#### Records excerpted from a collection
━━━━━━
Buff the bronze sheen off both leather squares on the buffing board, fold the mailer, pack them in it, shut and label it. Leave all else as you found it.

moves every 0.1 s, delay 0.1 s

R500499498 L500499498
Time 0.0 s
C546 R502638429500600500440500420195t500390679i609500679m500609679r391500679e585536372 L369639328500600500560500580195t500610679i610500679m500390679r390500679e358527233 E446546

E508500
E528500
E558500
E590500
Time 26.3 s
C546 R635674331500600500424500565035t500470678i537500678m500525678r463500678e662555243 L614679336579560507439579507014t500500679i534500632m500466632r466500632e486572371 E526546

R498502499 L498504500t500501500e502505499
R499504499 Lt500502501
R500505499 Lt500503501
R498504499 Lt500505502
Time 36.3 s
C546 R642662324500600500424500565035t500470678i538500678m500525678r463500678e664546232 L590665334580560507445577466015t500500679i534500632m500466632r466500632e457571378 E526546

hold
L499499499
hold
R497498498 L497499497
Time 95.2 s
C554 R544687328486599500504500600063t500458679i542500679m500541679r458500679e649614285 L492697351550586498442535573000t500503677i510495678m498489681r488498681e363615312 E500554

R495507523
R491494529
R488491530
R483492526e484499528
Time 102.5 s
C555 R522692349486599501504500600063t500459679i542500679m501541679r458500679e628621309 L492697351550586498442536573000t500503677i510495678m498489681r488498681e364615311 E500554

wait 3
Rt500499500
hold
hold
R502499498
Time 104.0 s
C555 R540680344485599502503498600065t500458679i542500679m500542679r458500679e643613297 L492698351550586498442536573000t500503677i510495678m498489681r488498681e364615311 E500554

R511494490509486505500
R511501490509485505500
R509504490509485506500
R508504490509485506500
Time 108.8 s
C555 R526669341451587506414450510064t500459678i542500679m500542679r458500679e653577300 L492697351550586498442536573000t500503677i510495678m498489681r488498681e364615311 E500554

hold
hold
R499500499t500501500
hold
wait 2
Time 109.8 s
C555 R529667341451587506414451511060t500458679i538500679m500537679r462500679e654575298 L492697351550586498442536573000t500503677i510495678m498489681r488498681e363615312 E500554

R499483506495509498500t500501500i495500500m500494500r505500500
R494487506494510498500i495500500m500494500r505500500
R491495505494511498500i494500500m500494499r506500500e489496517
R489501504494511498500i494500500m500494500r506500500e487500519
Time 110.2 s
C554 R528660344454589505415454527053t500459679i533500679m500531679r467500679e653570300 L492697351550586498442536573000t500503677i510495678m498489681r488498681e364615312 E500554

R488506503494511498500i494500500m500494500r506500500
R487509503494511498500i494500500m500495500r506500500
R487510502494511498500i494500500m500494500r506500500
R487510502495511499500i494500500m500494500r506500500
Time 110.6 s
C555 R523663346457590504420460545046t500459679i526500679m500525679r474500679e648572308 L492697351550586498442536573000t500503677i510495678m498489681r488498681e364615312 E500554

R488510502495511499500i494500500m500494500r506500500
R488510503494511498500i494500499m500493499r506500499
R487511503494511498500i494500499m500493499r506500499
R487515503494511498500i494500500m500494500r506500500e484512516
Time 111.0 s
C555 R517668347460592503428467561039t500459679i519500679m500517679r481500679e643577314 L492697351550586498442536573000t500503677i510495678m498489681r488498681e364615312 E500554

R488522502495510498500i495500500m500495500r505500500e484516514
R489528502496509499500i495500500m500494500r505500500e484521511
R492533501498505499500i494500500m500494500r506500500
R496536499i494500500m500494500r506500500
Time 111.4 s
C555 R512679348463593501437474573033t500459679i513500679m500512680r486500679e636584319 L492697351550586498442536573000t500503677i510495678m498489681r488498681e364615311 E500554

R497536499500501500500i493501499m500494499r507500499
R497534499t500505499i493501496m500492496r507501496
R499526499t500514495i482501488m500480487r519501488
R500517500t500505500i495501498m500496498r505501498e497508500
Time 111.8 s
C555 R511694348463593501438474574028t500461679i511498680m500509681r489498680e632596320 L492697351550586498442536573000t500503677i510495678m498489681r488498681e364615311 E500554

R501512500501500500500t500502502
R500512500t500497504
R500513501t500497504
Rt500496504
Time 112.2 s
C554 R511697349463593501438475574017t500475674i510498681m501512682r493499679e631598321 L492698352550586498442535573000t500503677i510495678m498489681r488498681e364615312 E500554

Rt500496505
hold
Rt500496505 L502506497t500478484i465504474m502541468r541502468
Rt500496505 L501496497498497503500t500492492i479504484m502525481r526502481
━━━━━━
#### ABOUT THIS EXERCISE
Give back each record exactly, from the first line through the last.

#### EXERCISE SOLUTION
Buff the bronze sheen off both leather squares on the buffing board, fold the mailer, pack them in it, shut and label it. Leave all else as you found it.

moves every 0.1 s, delay 0.1 s

R500499498 L500499498
Time 0.0 s
C546 R502638429500600500440500420195t500390679i609500679m500609679r391500679e585536372 L369639328500600500560500580195t500610679i610500679m500390679r390500679e358527233 E446546

E508500
E528500
E558500
E590500
Time 26.3 s
C546 R635674331500600500424500565035t500470678i537500678m500525678r463500678e662555243 L614679336579560507439579507014t500500679i534500632m500466632r466500632e486572371 E526546

R498502499 L498504500t500501500e502505499
R499504499 Lt500502501
R500505499 Lt500503501
R498504499 Lt500505502
Time 36.3 s
C546 R642662324500600500424500565035t500470678i538500678m500525678r463500678e664546232 L590665334580560507445577466015t500500679i534500632m500466632r466500632e457571378 E526546

hold
L499499499
hold
R497498498 L497499497
Time 95.2 s
C554 R544687328486599500504500600063t500458679i542500679m500541679r458500679e649614285 L492697351550586498442535573000t500503677i510495678m498489681r488498681e363615312 E500554

R495507523
R491494529
R488491530
R483492526e484499528
Time 102.5 s
C555 R522692349486599501504500600063t500459679i542500679m501541679r458500679e628621309 L492697351550586498442536573000t500503677i510495678m498489681r488498681e364615311 E500554

wait 3
Rt500499500
hold
hold
R502499498
Time 104.0 s
C555 R540680344485599502503498600065t500458679i542500679m500542679r458500679e643613297 L492698351550586498442536573000t500503677i510495678m498489681r488498681e364615311 E500554

R511494490509486505500
R511501490509485505500
R509504490509485506500
R508504490509485506500
Time 108.8 s
C555 R526669341451587506414450510064t500459678i542500679m500542679r458500679e653577300 L492697351550586498442536573000t500503677i510495678m498489681r488498681e364615311 E500554

hold
hold
R499500499t500501500
hold
wait 2
Time 109.8 s
C555 R529667341451587506414451511060t500458679i538500679m500537679r462500679e654575298 L492697351550586498442536573000t500503677i510495678m498489681r488498681e363615312 E500554

R499483506495509498500t500501500i495500500m500494500r505500500
R494487506494510498500i495500500m500494500r505500500
R491495505494511498500i494500500m500494499r506500500e489496517
R489501504494511498500i494500500m500494500r506500500e487500519
Time 110.2 s
C554 R528660344454589505415454527053t500459679i533500679m500531679r467500679e653570300 L492697351550586498442536573000t500503677i510495678m498489681r488498681e364615312 E500554

R488506503494511498500i494500500m500494500r506500500
R487509503494511498500i494500500m500495500r506500500
R487510502494511498500i494500500m500494500r506500500
R487510502495511499500i494500500m500494500r506500500
Time 110.6 s
C555 R523663346457590504420460545046t500459679i526500679m500525679r474500679e648572308 L492697351550586498442536573000t500503677i510495678m498489681r488498681e364615312 E500554

R488510502495511499500i494500500m500494500r506500500
R488510503494511498500i494500499m500493499r506500499
R487511503494511498500i494500499m500493499r506500499
R487515503494511498500i494500500m500494500r506500500e484512516
Time 111.0 s
C555 R517668347460592503428467561039t500459679i519500679m500517679r481500679e643577314 L492697351550586498442536573000t500503677i510495678m498489681r488498681e364615312 E500554

R488522502495510498500i495500500m500495500r505500500e484516514
R489528502496509499500i495500500m500494500r505500500e484521511
R492533501498505499500i494500500m500494500r506500500
R496536499i494500500m500494500r506500500
Time 111.4 s
C555 R512679348463593501437474573033t500459679i513500679m500512680r486500679e636584319 L492697351550586498442536573000t500503677i510495678m498489681r488498681e364615311 E500554

R497536499500501500500i493501499m500494499r507500499
R497534499t500505499i493501496m500492496r507501496
R499526499t500514495i482501488m500480487r519501488
R500517500t500505500i495501498m500496498r505501498e497508500
Time 111.8 s
C555 R511694348463593501438474574028t500461679i511498680m500509681r489498680e632596320 L492697351550586498442536573000t500503677i510495678m498489681r488498681e364615311 E500554

R501512500501500500500t500502502
R500512500t500497504
R500513501t500497504
Rt500496504
Time 112.2 s
C554 R511697349463593501438475574017t500475674i510498681m501512682r493499679e631598321 L492698352550586498442535573000t500503677i510495678m498489681r488498681e364615312 E500554

Rt500496505
hold
Rt500496505 L502506497t500478484i465504474m502541468r541502468
Rt500496505 L501496497498497503500t500492492i479504484m502525481r526502481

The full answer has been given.